Sono io, dice lei
semplicemente nell’apparecchio. Ma certo fa lui, ho riconosciuto subito la tua
voce; ma che bella sorpresa, prosegue poi stringendo il telefono e strascicando
purtroppo qualche vocale, forse senza del tutto volerlo, come se stesse tornando
all’improvviso da un mondo parallelo, dove probabilmente vige una realtà e
forse anche un linguaggio completamente diversi da quelli in uso lungo i cavi
telefonici. Stavo giusto riflettendo su quanto mi avrebbe fatto piacere
sentirti di nuovo, e magari scambiare due parole con te, dice ancora
improvvisando, quasi a mostrarle con quelle parole quanto riesca a sentirsi
affettuoso nei confronti di lei. Poi ambedue però si ritagliano,
sostanzialmente senza quasi rendersene conto, una leggera pausa di silenzio,
così lui, forse preoccupato di qualcosa che probabilmente non vorrebbe, le
chiede subito con tono preoccupato se c'è qualcosa che non procede per il verso
giusto, forse una novità negativa di cui non è a conoscenza, oppure qualcosa di
cui essere rimproverato, ma lei subito ride, come a schernire la sua infantile
apprensione, quasi come se un comportamento del genere non dovesse avere alcun
tipo di significato.
Allora sono contento
che tutto sia come deve essere, fa lui; o meglio, com’è sempre stato, si
corregge, nella maniera come si immagina devono andare le cose insomma. Poi
dice: non sono mai stato molto bravo a tirare avanti le conversazioni
telefoniche, spiega alla fine come per giustificarsi: mi pare sempre che si
finisca per dire soltanto delle emerite sciocchezze, così la mia parte cerco di
esaurirla tutta in una volta per levarmene il pensiero dalla testa. Lei di
nuovo ride leggermente, poi dice che non le sono mai piaciute molto le cose
sciocche, e che in ogni caso preferisce parlare di temi maggiormente
significativi.
Lui prova forse un filo
di preoccupazione, trattiene per un attimo il fiato, quindi sgrana gli occhi
guardando avanti a sé, ed infine dice con un certo coraggio che forse sarebbe
meglio se si dessero un appuntamento per vedersi e parlare un po’ di persona
anche di argomenti più seri. Lei non risponde, mostrando forse che le pare
prematura una decisione del genere, così lui tenta di recuperare parlandole di
uno spettacolo all’aperto, una semplice festa di quartiere, qualcosa che si
tiene il giorno seguente, a cui magari potrebbero recarsi insieme. Lei chiede
subito maggiori informazioni, pare prendere tempo prima di decidere, lui tenta
di magnificare il tipo di serata che sta proponendo, dice una spiritosaggine
per allentare quella specie di tensione che si sta accumulando, ma lei sembra
rigida, quasi poco disponibile.
Va bene, dice lui, non ha alcuna importanza se non
ti va.

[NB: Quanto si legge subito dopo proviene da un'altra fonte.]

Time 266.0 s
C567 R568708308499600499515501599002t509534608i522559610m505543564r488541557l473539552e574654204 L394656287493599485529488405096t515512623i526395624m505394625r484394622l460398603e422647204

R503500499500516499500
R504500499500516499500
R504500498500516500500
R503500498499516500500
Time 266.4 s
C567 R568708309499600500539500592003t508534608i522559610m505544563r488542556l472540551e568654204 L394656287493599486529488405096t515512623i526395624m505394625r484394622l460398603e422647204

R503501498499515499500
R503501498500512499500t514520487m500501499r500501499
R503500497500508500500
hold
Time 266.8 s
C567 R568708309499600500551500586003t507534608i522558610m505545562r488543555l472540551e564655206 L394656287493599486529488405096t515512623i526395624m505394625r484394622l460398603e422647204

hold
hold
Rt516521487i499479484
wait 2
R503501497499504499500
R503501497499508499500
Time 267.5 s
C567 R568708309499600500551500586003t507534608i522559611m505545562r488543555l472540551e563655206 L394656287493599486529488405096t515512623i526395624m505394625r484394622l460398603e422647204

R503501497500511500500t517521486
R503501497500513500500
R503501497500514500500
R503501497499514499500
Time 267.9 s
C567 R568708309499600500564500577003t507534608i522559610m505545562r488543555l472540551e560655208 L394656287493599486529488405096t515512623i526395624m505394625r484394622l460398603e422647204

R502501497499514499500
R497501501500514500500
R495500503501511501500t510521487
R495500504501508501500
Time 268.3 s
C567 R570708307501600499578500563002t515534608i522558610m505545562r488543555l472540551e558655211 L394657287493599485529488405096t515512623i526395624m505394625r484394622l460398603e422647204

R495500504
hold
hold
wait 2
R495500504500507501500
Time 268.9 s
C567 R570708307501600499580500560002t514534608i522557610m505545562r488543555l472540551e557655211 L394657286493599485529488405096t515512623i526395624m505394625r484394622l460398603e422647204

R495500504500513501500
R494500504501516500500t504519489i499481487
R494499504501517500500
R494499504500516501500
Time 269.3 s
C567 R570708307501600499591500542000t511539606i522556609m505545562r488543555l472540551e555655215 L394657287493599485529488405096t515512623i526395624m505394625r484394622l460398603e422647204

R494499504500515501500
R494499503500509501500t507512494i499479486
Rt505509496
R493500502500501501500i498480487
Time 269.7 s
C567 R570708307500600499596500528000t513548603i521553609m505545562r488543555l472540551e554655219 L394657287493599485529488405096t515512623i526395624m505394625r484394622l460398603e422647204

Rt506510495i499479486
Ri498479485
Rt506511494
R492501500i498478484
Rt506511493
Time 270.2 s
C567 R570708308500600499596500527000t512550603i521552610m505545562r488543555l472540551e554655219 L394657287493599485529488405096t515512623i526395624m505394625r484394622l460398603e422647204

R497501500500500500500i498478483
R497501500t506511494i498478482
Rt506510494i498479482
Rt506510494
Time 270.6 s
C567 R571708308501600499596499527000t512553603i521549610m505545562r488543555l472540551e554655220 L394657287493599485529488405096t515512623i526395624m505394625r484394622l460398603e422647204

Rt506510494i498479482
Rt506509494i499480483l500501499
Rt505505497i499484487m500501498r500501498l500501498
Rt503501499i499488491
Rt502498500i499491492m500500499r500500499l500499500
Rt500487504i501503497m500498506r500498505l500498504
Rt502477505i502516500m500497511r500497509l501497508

Magari sarà per un’altra volta. Lei resta ancora in silenzio, come se
stesse riflettendo a fondo su quanto deve decidere, poi dice in fretta: ma no,
guarda che va bene; proprio come vuoi tu. No, figurati, la interrompe lui, come
piace più a te; in fondo, sottolinea ridendo, non sembra che mi lasci prendere
molte iniziative. Può darsi, fa lei, ma questa che hai tirato fuori va bene se
tu lo desideri. Segue un’altra pausa di silenzio. Poi lui, impacciato, dice che
potrebbe aspettarla nella piazzetta vicino casa sua, così ci sarebbe tutto il
tempo per farsi servire qualcosa da bere in qualche locale prima di andare allo
spettacolo.
D’accordo, fa lei, però non credo sarò molto di
compagnia, visto che in questo periodo mi sento spesso angosciata. Non è colpa
degli altri, prosegue, sono io che non riesco a stare con le persone. Forse
però con te può essere diverso, sempre che tu riesca ad avere una certa pazienza,
magari cercando di comprendere al meglio i miei stati d’animo.